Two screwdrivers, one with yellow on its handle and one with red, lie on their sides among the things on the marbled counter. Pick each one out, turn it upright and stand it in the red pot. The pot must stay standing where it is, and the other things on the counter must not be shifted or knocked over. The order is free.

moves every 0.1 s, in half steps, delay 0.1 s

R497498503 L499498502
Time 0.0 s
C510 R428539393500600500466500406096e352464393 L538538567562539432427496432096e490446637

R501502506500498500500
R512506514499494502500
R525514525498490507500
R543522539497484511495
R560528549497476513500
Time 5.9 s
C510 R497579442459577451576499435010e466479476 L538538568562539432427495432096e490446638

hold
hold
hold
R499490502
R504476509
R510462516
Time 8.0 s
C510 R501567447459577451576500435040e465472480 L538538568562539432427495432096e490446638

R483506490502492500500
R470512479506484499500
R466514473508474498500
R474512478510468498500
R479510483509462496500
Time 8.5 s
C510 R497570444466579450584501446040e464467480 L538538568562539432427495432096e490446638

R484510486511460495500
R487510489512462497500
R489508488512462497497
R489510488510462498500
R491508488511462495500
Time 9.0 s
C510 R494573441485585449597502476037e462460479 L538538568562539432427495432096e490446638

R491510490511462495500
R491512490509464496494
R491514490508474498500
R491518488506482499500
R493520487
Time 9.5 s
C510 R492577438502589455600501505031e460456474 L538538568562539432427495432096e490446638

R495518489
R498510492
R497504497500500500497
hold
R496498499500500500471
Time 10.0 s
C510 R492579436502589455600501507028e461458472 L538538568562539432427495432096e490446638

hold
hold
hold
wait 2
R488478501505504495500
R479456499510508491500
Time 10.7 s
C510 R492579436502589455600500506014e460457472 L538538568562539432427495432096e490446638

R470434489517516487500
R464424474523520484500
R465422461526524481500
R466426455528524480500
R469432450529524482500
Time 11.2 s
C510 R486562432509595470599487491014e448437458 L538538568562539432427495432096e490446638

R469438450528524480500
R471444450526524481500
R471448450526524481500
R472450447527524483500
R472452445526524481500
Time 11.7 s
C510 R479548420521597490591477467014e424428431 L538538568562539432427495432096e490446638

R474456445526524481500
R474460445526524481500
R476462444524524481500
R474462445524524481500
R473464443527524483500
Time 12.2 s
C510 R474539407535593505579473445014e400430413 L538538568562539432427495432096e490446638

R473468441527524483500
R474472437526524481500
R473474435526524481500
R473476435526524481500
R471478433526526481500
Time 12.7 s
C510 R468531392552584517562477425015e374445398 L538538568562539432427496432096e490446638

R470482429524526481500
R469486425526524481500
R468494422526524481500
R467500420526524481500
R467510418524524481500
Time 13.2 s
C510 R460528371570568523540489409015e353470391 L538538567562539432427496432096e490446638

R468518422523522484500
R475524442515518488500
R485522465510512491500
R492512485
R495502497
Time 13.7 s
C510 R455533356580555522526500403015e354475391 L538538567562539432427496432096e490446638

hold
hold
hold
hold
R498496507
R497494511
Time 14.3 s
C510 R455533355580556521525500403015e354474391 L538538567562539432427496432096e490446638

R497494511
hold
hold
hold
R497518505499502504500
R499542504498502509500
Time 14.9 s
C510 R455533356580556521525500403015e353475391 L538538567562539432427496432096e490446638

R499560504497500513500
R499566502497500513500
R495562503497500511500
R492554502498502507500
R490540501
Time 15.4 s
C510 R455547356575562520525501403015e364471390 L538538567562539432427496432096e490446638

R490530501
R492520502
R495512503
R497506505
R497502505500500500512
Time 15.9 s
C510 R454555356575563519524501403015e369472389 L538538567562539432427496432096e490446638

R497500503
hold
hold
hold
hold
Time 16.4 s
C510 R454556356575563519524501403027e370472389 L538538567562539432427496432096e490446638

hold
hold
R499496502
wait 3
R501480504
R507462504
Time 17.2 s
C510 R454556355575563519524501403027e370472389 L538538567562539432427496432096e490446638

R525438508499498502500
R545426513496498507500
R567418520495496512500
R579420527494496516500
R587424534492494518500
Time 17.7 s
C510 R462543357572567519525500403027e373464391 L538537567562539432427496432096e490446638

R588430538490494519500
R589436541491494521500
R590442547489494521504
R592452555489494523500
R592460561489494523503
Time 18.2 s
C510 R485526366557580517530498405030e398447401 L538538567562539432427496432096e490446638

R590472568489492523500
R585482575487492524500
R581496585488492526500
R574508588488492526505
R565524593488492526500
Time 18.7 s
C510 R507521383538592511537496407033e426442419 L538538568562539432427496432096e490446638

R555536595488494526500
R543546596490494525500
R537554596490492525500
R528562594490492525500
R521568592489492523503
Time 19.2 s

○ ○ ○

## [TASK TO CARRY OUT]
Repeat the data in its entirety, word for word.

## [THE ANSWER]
Two screwdrivers, one with yellow on its handle and one with red, lie on their sides among the things on the marbled counter. Pick each one out, turn it upright and stand it in the red pot. The pot must stay standing where it is, and the other things on the counter must not be shifted or knocked over. The order is free.

moves every 0.1 s, in half steps, delay 0.1 s

R497498503 L499498502
Time 0.0 s
C510 R428539393500600500466500406096e352464393 L538538567562539432427496432096e490446637

R501502506500498500500
R512506514499494502500
R525514525498490507500
R543522539497484511495
R560528549497476513500
Time 5.9 s
C510 R497579442459577451576499435010e466479476 L538538568562539432427495432096e490446638

hold
hold
hold
R499490502
R504476509
R510462516
Time 8.0 s
C510 R501567447459577451576500435040e465472480 L538538568562539432427495432096e490446638

R483506490502492500500
R470512479506484499500
R466514473508474498500
R474512478510468498500
R479510483509462496500
Time 8.5 s
C510 R497570444466579450584501446040e464467480 L538538568562539432427495432096e490446638

R484510486511460495500
R487510489512462497500
R489508488512462497497
R489510488510462498500
R491508488511462495500
Time 9.0 s
C510 R494573441485585449597502476037e462460479 L538538568562539432427495432096e490446638

R491510490511462495500
R491512490509464496494
R491514490508474498500
R491518488506482499500
R493520487
Time 9.5 s
C510 R492577438502589455600501505031e460456474 L538538568562539432427495432096e490446638

R495518489
R498510492
R497504497500500500497
hold
R496498499500500500471
Time 10.0 s
C510 R492579436502589455600501507028e461458472 L538538568562539432427495432096e490446638

hold
hold
hold
wait 2
R488478501505504495500
R479456499510508491500
Time 10.7 s
C510 R492579436502589455600500506014e460457472 L538538568562539432427495432096e490446638

R470434489517516487500
R464424474523520484500
R465422461526524481500
R466426455528524480500
R469432450529524482500
Time 11.2 s
C510 R486562432509595470599487491014e448437458 L538538568562539432427495432096e490446638

R469438450528524480500
R471444450526524481500
R471448450526524481500
R472450447527524483500
R472452445526524481500
Time 11.7 s
C510 R479548420521597490591477467014e424428431 L538538568562539432427495432096e490446638

R474456445526524481500
R474460445526524481500
R476462444524524481500
R474462445524524481500
R473464443527524483500
Time 12.2 s
C510 R474539407535593505579473445014e400430413 L538538568562539432427495432096e490446638

R473468441527524483500
R474472437526524481500
R473474435526524481500
R473476435526524481500
R471478433526526481500
Time 12.7 s
C510 R468531392552584517562477425015e374445398 L538538568562539432427496432096e490446638

R470482429524526481500
R469486425526524481500
R468494422526524481500
R467500420526524481500
R467510418524524481500
Time 13.2 s
C510 R460528371570568523540489409015e353470391 L538538567562539432427496432096e490446638

R468518422523522484500
R475524442515518488500
R485522465510512491500
R492512485
R495502497
Time 13.7 s
C510 R455533356580555522526500403015e354475391 L538538567562539432427496432096e490446638

hold
hold
hold
hold
R498496507
R497494511
Time 14.3 s
C510 R455533355580556521525500403015e354474391 L538538567562539432427496432096e490446638

R497494511
hold
hold
hold
R497518505499502504500
R499542504498502509500
Time 14.9 s
C510 R455533356580556521525500403015e353475391 L538538567562539432427496432096e490446638

R499560504497500513500
R499566502497500513500
R495562503497500511500
R492554502498502507500
R490540501
Time 15.4 s
C510 R455547356575562520525501403015e364471390 L538538567562539432427496432096e490446638

R490530501
R492520502
R495512503
R497506505
R497502505500500500512
Time 15.9 s
C510 R454555356575563519524501403015e369472389 L538538567562539432427496432096e490446638

R497500503
hold
hold
hold
hold
Time 16.4 s
C510 R454556356575563519524501403027e370472389 L538538567562539432427496432096e490446638

hold
hold
R499496502
wait 3
R501480504
R507462504
Time 17.2 s
C510 R454556355575563519524501403027e370472389 L538538567562539432427496432096e490446638

R525438508499498502500
R545426513496498507500
R567418520495496512500
R579420527494496516500
R587424534492494518500
Time 17.7 s
C510 R462543357572567519525500403027e373464391 L538537567562539432427496432096e490446638

R588430538490494519500
R589436541491494521500
R590442547489494521504
R592452555489494523500
R592460561489494523503
Time 18.2 s
C510 R485526366557580517530498405030e398447401 L538538567562539432427496432096e490446638

R590472568489492523500
R585482575487492524500
R581496585488492526500
R574508588488492526505
R565524593488492526500
Time 18.7 s
C510 R507521383538592511537496407033e426442419 L538538568562539432427496432096e490446638

R555536595488494526500
R543546596490494525500
R537554596490492525500
R528562594490492525500
R521568592489492523503
Time 19.2 s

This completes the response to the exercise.